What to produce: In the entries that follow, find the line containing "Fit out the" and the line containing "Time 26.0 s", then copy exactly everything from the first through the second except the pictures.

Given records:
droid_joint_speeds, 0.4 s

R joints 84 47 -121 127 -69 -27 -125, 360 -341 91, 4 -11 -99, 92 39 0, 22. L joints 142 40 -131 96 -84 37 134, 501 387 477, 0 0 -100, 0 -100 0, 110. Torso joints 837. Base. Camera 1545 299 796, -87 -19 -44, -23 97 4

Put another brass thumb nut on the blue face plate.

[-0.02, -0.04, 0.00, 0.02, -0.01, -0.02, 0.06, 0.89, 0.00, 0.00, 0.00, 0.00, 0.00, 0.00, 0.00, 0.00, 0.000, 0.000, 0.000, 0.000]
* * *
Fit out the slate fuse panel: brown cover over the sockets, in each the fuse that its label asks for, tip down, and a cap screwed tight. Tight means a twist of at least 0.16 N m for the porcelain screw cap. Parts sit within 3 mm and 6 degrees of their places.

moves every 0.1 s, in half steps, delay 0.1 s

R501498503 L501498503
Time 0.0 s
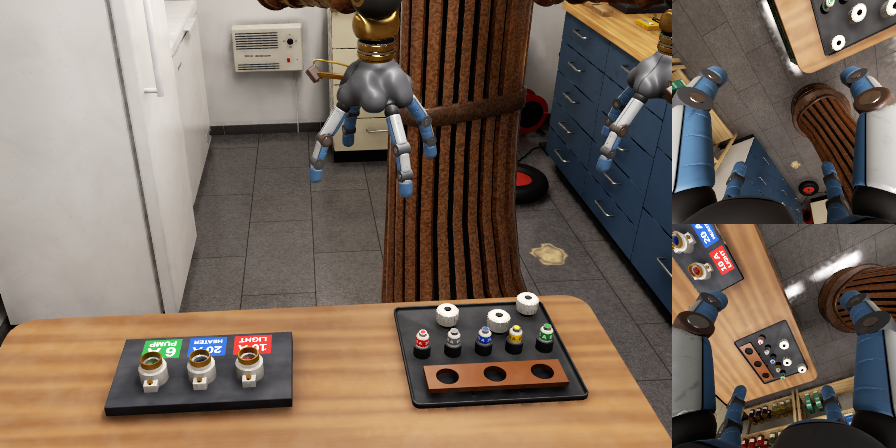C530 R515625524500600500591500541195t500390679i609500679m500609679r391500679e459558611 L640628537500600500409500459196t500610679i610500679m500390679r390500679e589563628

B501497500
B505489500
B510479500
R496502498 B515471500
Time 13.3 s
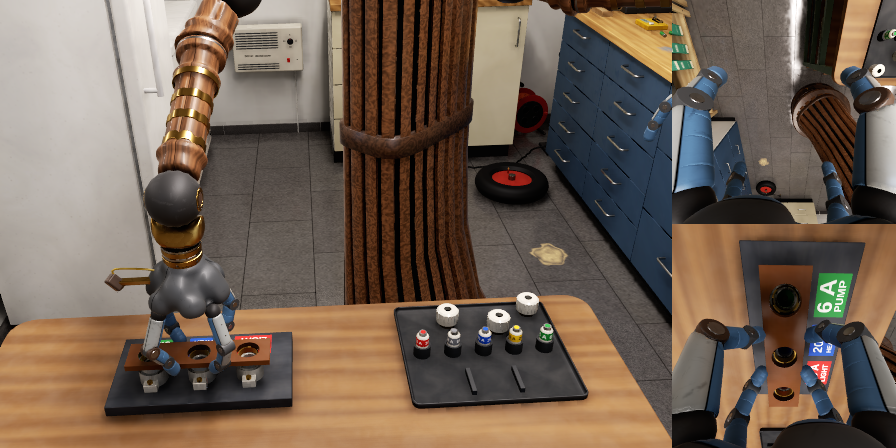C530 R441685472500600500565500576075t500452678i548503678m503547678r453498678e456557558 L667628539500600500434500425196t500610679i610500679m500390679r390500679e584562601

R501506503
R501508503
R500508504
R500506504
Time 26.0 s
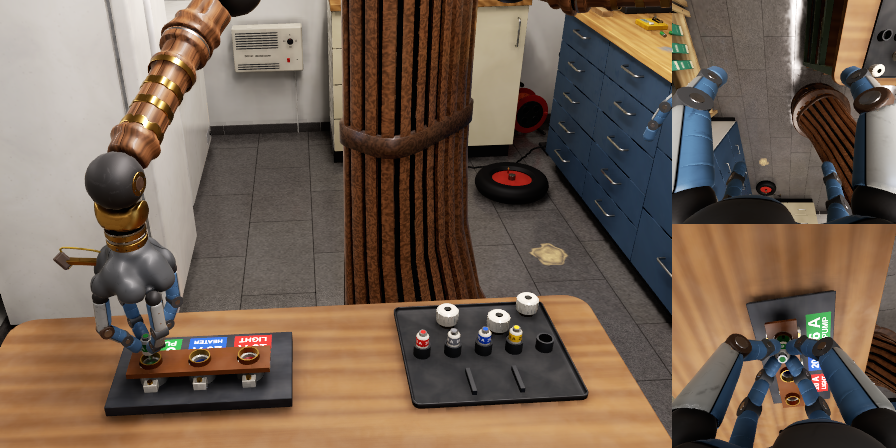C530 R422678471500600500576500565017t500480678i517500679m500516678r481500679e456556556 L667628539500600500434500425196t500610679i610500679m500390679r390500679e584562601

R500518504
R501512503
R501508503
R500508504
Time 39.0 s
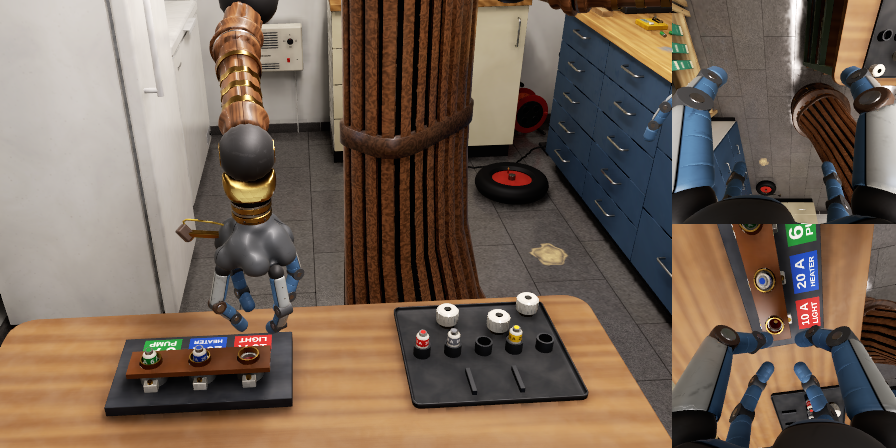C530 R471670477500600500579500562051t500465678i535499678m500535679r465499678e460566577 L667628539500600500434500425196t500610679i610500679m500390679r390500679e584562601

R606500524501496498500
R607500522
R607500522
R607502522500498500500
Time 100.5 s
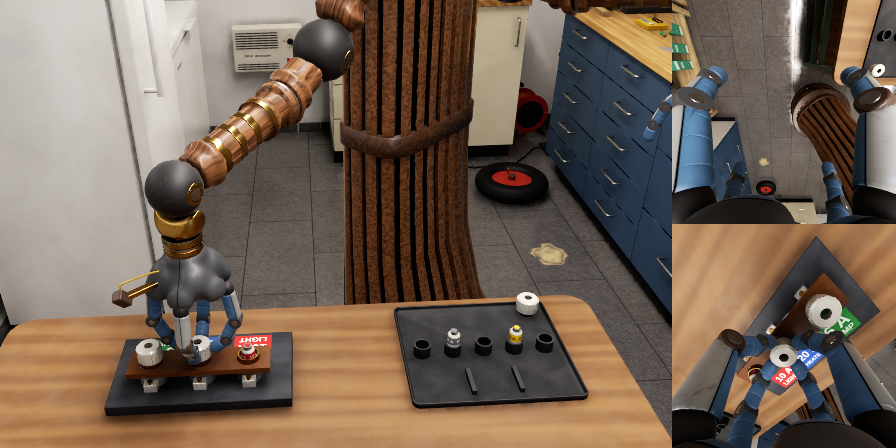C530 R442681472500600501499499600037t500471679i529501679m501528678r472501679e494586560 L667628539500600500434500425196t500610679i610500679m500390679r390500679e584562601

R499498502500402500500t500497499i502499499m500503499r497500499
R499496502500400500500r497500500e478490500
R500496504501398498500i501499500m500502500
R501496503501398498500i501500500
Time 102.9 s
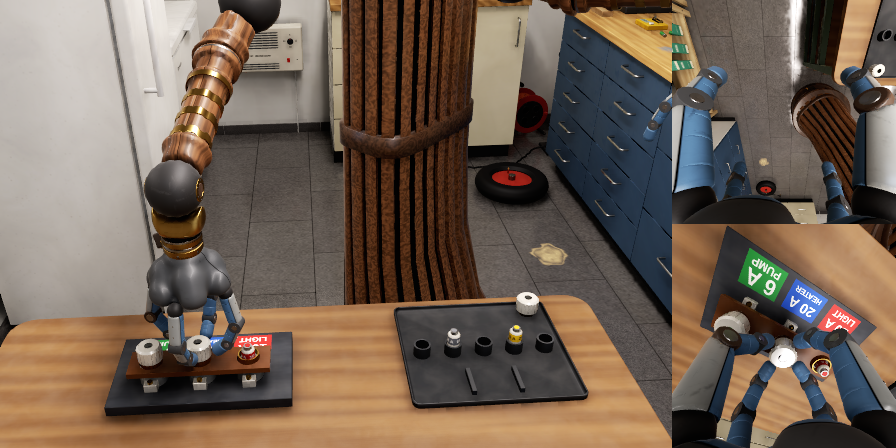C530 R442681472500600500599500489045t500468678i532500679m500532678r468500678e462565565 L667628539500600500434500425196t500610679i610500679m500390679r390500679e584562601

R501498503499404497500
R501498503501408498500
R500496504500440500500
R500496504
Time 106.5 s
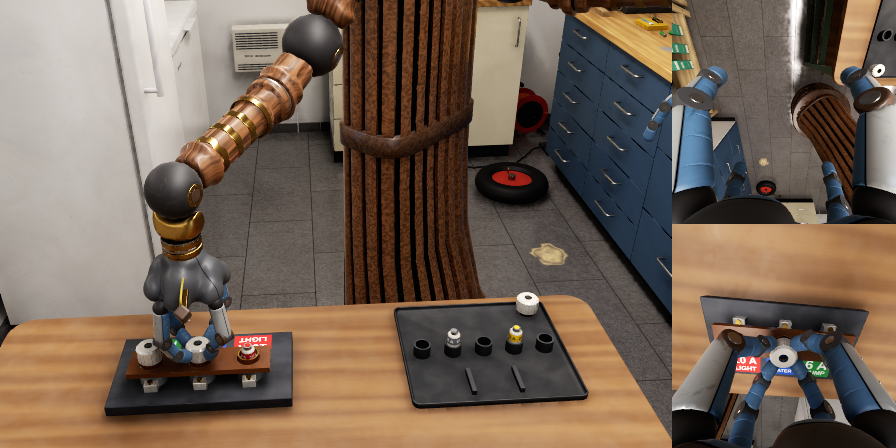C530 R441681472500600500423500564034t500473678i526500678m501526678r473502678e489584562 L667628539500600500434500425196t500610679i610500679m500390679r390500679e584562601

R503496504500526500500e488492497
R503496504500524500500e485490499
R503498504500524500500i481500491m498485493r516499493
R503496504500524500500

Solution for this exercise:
Fit out the slate fuse panel: brown cover over the sockets, in each the fuse that its label asks for, tip down, and a cap screwed tight. Tight means a twist of at least 0.16 N m for the porcelain screw cap. Parts sit within 3 mm and 6 degrees of their places.

moves every 0.1 s, in half steps, delay 0.1 s

R501498503 L501498503
Time 0.0 s
C530 R515625524500600500591500541195t500390679i609500679m500609679r391500679e459558611 L640628537500600500409500459196t500610679i610500679m500390679r390500679e589563628

B501497500
B505489500
B510479500
R496502498 B515471500
Time 13.3 s
C530 R441685472500600500565500576075t500452678i548503678m503547678r453498678e456557558 L667628539500600500434500425196t500610679i610500679m500390679r390500679e584562601

R501506503
R501508503
R500508504
R500506504
Time 26.0 s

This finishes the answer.